NOTE: I replaced the "name" attribute with "id" because "name" is old and tired.

EDIT: The above stuff is all based on the assumption that the <b>, <span>, and font-family/size stuff is identical in all of the original endnote code instances. You'd need to make judicious use of (.*?) if not.
(and I had a mistake in the first edition of this post that I corrected)

mncowboy · 04-17-2012, 10:43 AM

Thank you sir!!
Changing name= to id= is one of the first S&R I do on a document.

You would think that Word would have changed over by now.

GRiker · 04-20-2012, 08:09 AM

With the old regex engine, I could use '\x20' to specify a space in the replacement pattern, but that no longer works in the current version.

Other than using a literal space, how do I specify a space character in the replace field? (I don't want to use a literal space, because I often save my s/r patterns in a development notes file, and they're hard to see in plain text.)

Perkin · 04-20-2012, 12:37 PM

You could use

Code:

& #32;

(remove the space)

Edit: I think you might only be able use that if the replace is part of text - not inside a tag.

GRiker · 04-20-2012, 12:53 PM

Quote:

Originally Posted by Perkin

You could use

Code:

& #32;

(remove the space)

Edit: I think you might only be able use that if the replace is part of text - not inside a tag.

That would work, but I was looking for something that would insert an actual ASCII space in the text, rather than an entity (for readability).

After lots of experimenting, I discovered that I could use

Code:

\U \E

as the replacement term but that seems indirect and inelegant.

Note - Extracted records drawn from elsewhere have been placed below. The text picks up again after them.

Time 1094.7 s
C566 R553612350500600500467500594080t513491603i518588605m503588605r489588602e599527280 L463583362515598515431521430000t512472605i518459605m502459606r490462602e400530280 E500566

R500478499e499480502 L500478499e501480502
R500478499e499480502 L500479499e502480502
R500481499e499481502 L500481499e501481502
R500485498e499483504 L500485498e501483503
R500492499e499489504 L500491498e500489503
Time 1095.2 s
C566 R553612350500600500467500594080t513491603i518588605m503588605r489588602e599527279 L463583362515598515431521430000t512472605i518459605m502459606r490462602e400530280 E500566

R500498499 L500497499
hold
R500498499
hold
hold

But it works.

G

roger64 · 05-11-2012, 11:40 AM

Hi

It's just a small question. To select letters intended to become dropcaps, I use this part of a Regex:
([A-Z])

However, I realize this does not select accented capitals that do exist in French (like É, À, Ô and so on). Of course, I can just suppress their accents. But if I wish to make a drop-cap out of an accented capital, what would be the code?

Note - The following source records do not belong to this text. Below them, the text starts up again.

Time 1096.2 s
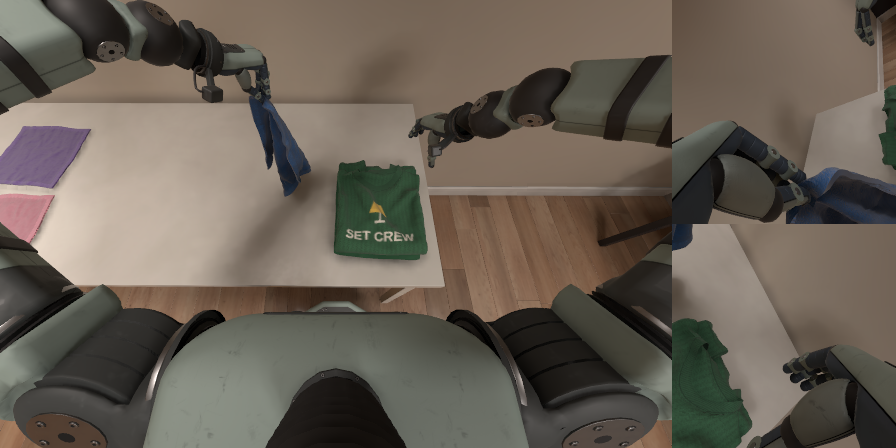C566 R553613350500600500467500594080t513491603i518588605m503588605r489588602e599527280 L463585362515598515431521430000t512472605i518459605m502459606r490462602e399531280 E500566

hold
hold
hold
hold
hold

([.]) is a catch-all. Have you better?

theducks · 05-11-2012, 01:02 PM

Quote:

Originally Posted by roger64

Hi

It's just a small question. To select letters intended to become dropcaps, I use this part of a Regex:
([A-Z])

However, I realize this does not select accented capitals that do exist in French (like É, À, Ô and so on). Of course, I can just suppress their accents. But if I wish to make a drop-cap out of an accented capital, what would be the code?

([.]) is a catch-all. Have you better?

([A-ZÉÀÔ])

the dash just means range. the normal is any one of these. You can use both as I have

DiapDealer · 05-11-2012, 02:51 PM

Quote:

Originally Posted by roger64

However, I realize this does not select accented capitals that do exist in French (like É, À, Ô and so on). Of course, I can just suppress their accents. But if I wish to make a drop-cap out of an accented capital, what would be the code?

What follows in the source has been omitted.